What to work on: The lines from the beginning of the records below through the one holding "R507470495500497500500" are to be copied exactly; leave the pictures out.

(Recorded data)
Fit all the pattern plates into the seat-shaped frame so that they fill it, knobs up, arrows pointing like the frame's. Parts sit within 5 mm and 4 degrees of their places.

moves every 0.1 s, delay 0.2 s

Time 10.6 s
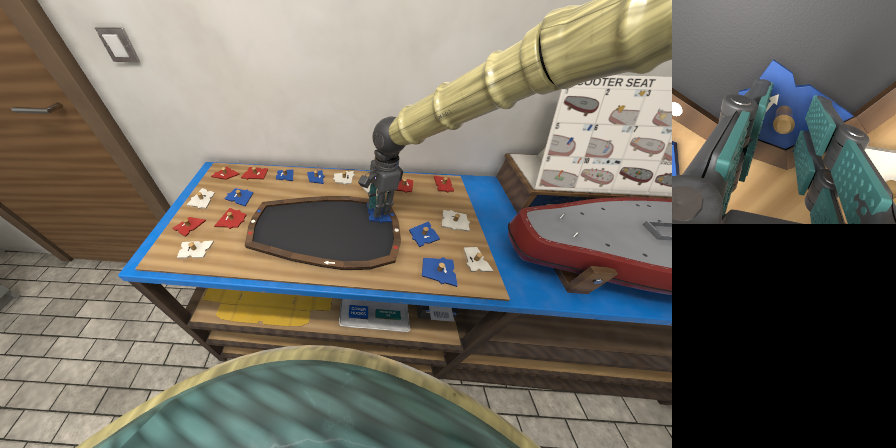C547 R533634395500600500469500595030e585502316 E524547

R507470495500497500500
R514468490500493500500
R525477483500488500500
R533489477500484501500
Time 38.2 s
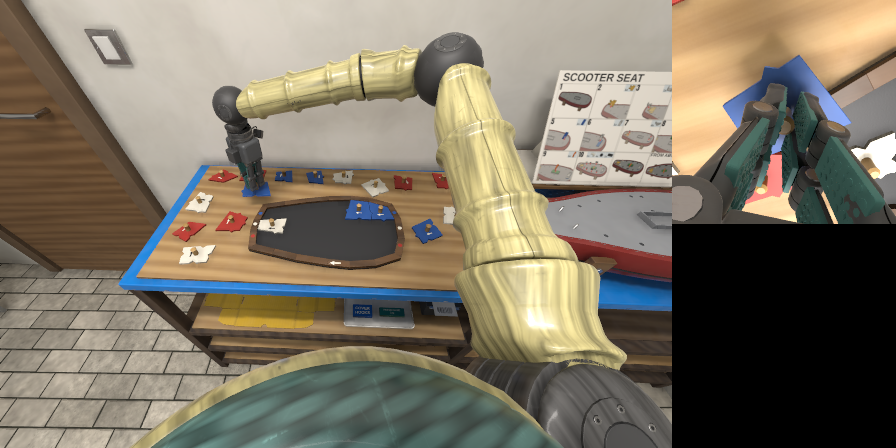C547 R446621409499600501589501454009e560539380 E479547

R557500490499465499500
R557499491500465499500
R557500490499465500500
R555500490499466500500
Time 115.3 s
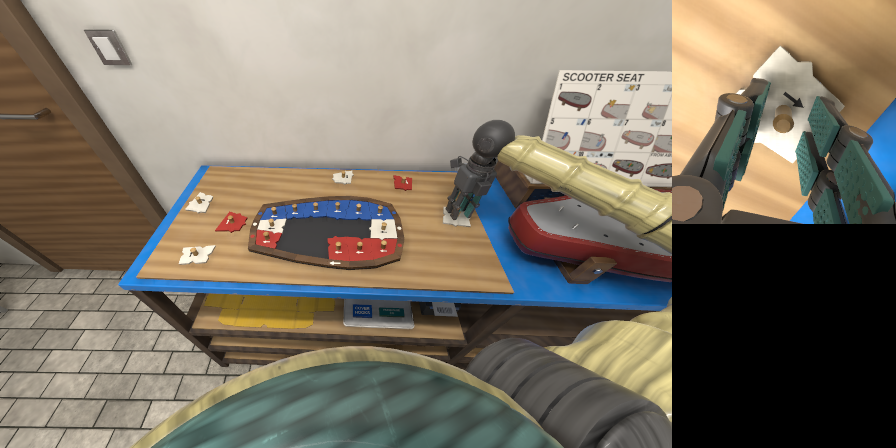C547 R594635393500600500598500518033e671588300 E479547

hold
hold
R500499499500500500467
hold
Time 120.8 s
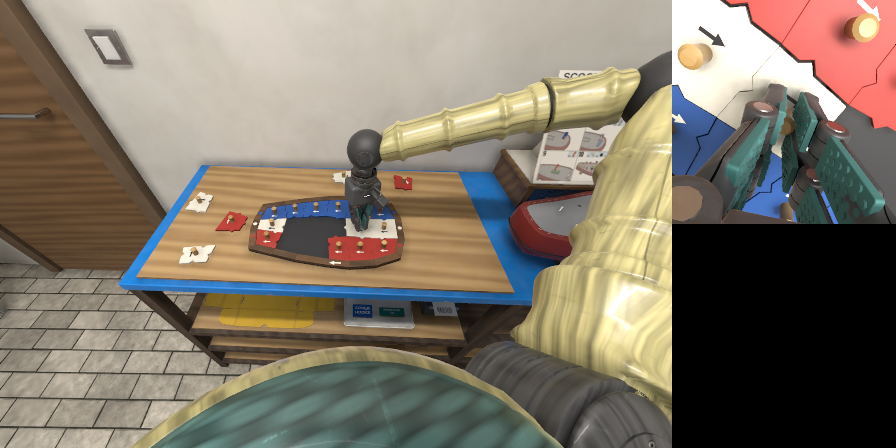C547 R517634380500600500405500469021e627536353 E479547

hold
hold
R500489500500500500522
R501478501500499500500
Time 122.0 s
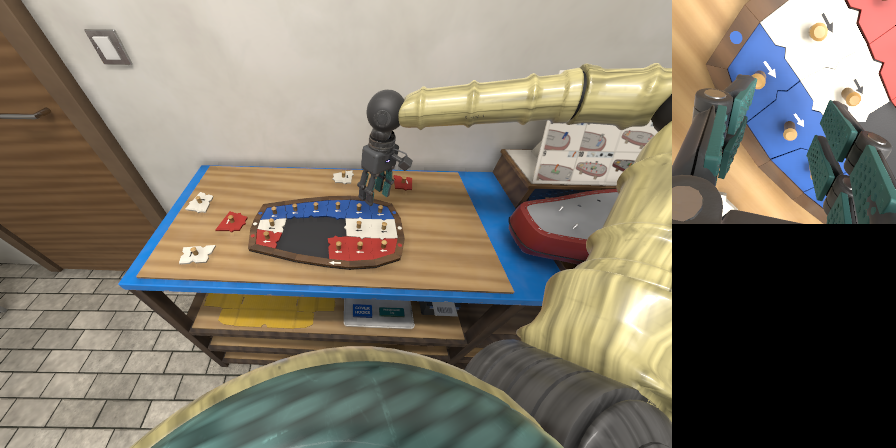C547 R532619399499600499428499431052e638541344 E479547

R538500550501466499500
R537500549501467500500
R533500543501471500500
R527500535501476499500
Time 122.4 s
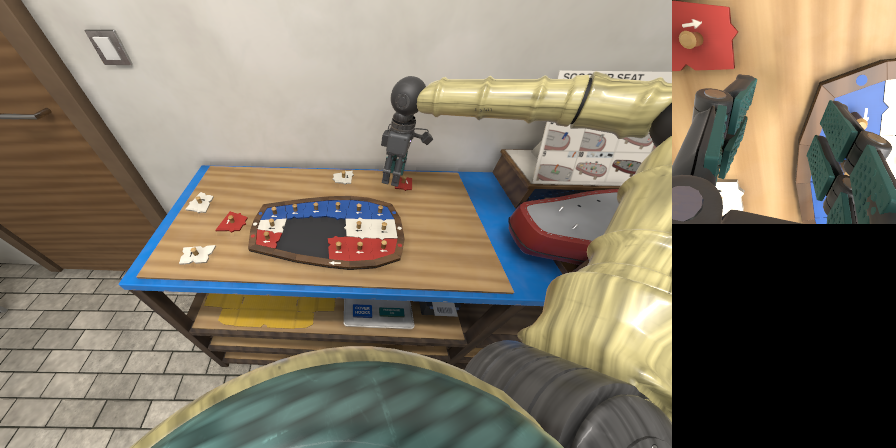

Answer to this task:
Fit all the pattern plates into the seat-shaped frame so that they fill it, knobs up, arrows pointing like the frame's. Parts sit within 5 mm and 4 degrees of their places.

moves every 0.1 s, delay 0.2 s

Time 10.6 s
C547 R533634395500600500469500595030e585502316 E524547

R507470495500497500500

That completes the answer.